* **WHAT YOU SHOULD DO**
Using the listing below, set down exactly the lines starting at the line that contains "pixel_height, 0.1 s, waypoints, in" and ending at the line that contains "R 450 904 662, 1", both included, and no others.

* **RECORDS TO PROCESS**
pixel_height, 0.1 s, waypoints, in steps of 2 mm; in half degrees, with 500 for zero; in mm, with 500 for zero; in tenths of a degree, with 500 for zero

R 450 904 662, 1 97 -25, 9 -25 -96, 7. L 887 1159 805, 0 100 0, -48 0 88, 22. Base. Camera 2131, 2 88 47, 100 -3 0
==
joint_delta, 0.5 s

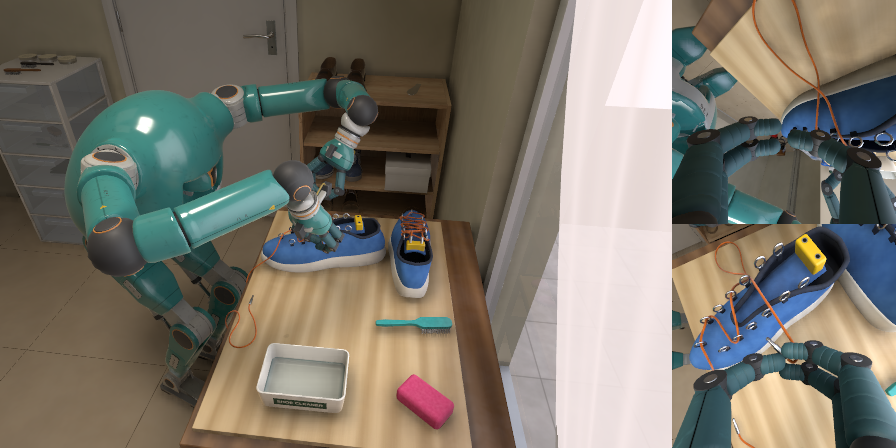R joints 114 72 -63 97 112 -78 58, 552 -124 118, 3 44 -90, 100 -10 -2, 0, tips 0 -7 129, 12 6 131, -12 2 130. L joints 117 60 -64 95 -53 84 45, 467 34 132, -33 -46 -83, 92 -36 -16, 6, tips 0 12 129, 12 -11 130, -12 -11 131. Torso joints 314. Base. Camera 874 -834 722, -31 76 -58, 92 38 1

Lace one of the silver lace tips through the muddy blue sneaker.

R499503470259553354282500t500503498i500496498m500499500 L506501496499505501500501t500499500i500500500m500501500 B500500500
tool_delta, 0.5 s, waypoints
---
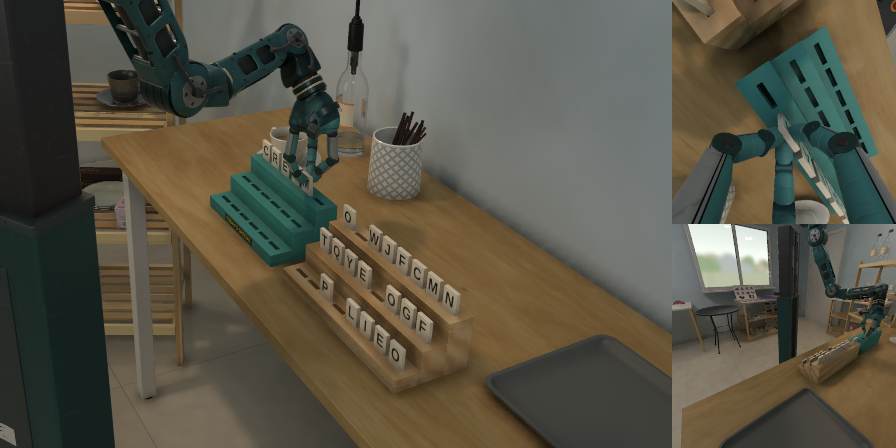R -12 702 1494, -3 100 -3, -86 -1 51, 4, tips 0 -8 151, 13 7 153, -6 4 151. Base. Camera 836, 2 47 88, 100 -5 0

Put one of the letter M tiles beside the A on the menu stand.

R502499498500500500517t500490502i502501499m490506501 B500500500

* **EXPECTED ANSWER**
pixel_height, 0.1 s, waypoints, in steps of 2 mm; in half degrees, with 500 for zero; in mm, with 500 for zero; in tenths of a degree, with 500 for zero

R 450 904 662, 1 97 -25, 9 -25 -96, 7. L 887 1159 805, 0 100 0, -48 0 88, 22. Base. Camera 2131, 2 88 47, 100 -3 0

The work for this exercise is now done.